Frau Schwan zeigt sich initiativ, sie beginnt mit einem eigenen melodischen Einfall. Sie improvisiert und kennt den weiteren Verlauf unserer Musik ebenso wenig wie ich, aber ihre interpersonelle Beziehung zu mir bleibt durch die aufeinander bezogenen Vokalisationen über die gesamte Szene hinweg klar erkennbar. An mehreren Stellen gibt es Momente, bei denen ich der Patientin den Übergang von der Interaktivität zur Interaffektivität anbiete. Das ist beispielsweise der Fall, wenn ich im zweiten Zwischenspiel nach der zweiten Strophe die kleine Variation der Strophenmelodie mit kurzen, eingestreuten Achtelketten unbekümmert auf "La-la-la" singe. Frau Schwan scheint jedoch zu konzentriert meinen Achtelketten hörend und mitsingend zu folgen, als dass sie sich ins freie Spielen mit mir einlassen könnte.

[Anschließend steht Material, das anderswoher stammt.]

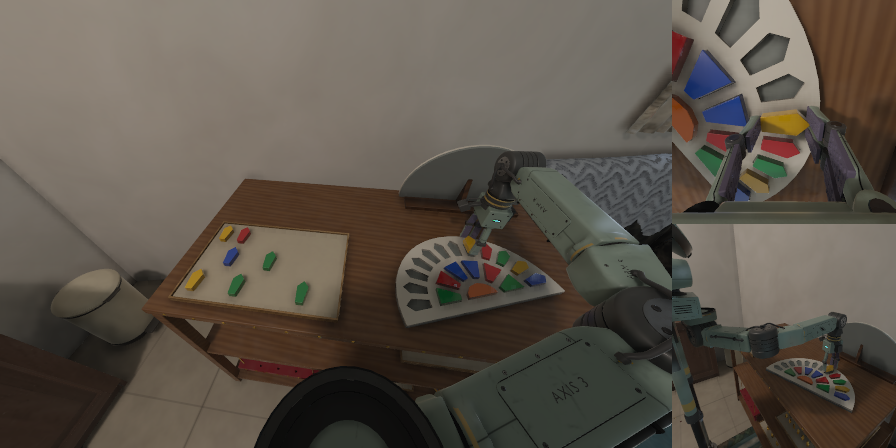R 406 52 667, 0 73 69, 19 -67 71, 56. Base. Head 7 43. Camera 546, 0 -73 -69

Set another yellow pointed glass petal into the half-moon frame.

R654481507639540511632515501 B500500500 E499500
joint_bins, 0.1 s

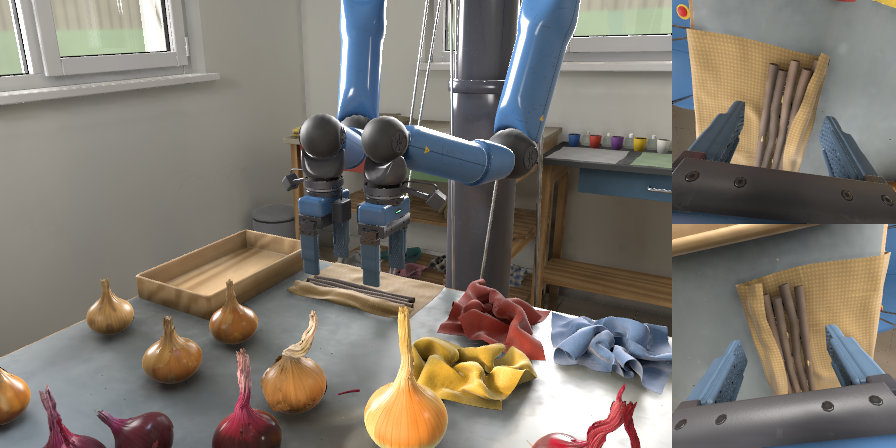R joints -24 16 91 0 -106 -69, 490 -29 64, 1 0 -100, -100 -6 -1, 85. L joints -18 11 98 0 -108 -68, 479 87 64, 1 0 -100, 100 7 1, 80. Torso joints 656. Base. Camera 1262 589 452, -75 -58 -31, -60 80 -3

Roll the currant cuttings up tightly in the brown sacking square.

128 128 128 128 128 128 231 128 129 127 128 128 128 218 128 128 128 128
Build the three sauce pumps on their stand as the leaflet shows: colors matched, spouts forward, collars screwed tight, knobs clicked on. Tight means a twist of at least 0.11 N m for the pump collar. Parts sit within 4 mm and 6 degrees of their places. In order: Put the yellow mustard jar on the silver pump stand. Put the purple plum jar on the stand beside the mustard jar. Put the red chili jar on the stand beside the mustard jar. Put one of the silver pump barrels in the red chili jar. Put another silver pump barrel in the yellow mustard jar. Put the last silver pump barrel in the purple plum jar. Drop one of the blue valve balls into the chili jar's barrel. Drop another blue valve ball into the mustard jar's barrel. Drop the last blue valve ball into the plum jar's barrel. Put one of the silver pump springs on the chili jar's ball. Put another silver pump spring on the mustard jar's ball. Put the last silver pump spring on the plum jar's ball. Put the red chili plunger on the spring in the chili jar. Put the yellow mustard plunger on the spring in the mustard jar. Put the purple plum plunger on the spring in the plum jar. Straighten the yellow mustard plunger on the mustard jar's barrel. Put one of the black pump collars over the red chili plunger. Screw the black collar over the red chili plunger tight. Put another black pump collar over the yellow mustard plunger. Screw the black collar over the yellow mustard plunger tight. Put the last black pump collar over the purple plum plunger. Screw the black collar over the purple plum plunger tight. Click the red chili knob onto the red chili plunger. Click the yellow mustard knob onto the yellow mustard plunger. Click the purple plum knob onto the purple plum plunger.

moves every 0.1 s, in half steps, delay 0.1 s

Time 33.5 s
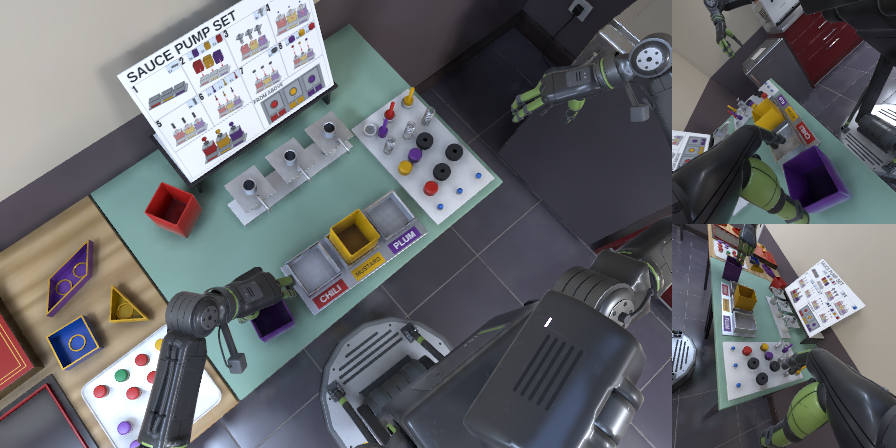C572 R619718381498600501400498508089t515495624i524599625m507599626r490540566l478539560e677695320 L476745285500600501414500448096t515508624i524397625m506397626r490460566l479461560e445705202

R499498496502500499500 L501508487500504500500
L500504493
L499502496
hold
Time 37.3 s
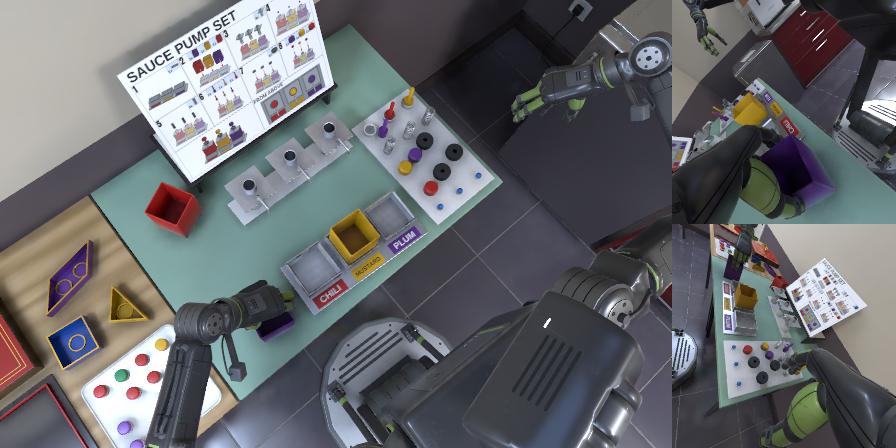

Auch nach der dritten Strophe, als wir uns herzlich zur textlichen Schlusspointe angelacht haben, wäre die Möglichkeit zu einem improvisierten Nachspiel auf der Beziehungsebene der Interaffektivität gegeben. Ich spüre hier, dass Frau Schwan noch während der Strophe kurz in einem lustvollen Spielen mit mir agiert hat (Sie zeigt hier im EBQ eine Tendenz zum Modus 6). Im sich anschließenden Nachspiel nimmt sie meinen weiter angebotenen, spielerischen Affekt im Singen aber nicht auf. In beiden Fällen kehre ich zum dialogischen Level zurück, um sie nicht zu überfordern, sondern ihr in ihrem aktuellen Beziehungsmodus zu begegnen.

(Einschätzung der gesamten Szene: im EBQ Modus 5 mit Peak zu 6 : Pat. VBQ 5 mit Peak zu 6 , Ther. TBQ 5 mit Peak zu 6).